Am Fam Physician. 2006 Feb 15;73(4):693.
Clinical Question: In children with an acute moderate to severe asthma exacerbation, is levalbuterol (Xopenex) more effective and safer than albuterol (Proventil)?
Setting: Emergency department
Study Design: Randomized controlled trial (double-blinded)
Synopsis: Albuterol is a combination of two enantiomers (R and S), although the R isomer is thought to be the effective component. Levalbuterol contains only the R isomer. The authors of this study enrolled 129 children between two and 14 years of age with moderate to severe asthma, defined as a forced expiratory volume in one second(FEV1) of less than 70 percent predicted or an asthma score of greater than eight of a possible 15 on a validated symptom score. Most of the children (69 percent) were defined as having moderate asthma. The children were randomly assigned, using concealed allocation, to receive 2.5 mg levalbuterol or 5.0 mg albuterol, which are equivalent doses, via nebulizer every 20 minutes for three doses, then subsequent treatments every 30 to 60 minutes as needed. Children in either group who weighed less than 55 lb (25 kg) received one half of these doses at the same intervals. All children also received oral prednisone. No differences were detected between groups inFEV1 or asthma scores after the first three doses of the bronchodilator. There also were no differences in the total number of nebulizer treatments given, length of care, or rate of hospitalization (12 percent). Similarly, pulse rates, respiratory rates, and pulse oximetry readings were not different between the two groups.

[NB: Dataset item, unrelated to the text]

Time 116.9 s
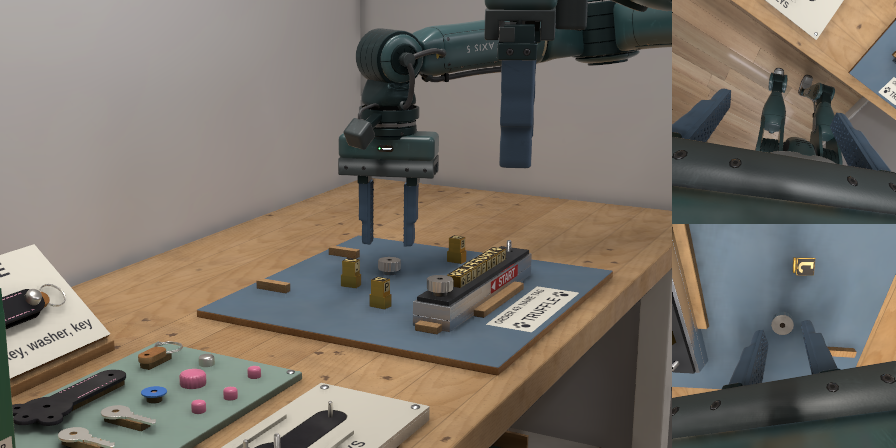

Bottom Line: Levalbuterol is no more effective and no safer than albuterol in the treatment of moderate asthma exacerbations in children. These results are similar to the results printed on the product labeling for levalbuterol. In another study of severe asthma, there were fewer hospitalizations with levalbuterol than with albuterol treatment (Carl JC, et al. Comparison of racemic albuterol and levalbuterol for treatment of acute asthma. J Pediatr 2003;143:731–6). Given the much higher price of levalbuterol, it makes little sense to use it when albuterol is as effective. (Level of Evidence: 1b)
Qureshi F, et al. Clinical efficacy of racemic albuterol versus levalbuterol for the treatment of acute pediatric asthma. Ann Emerg Med. July 2005;46:29–36.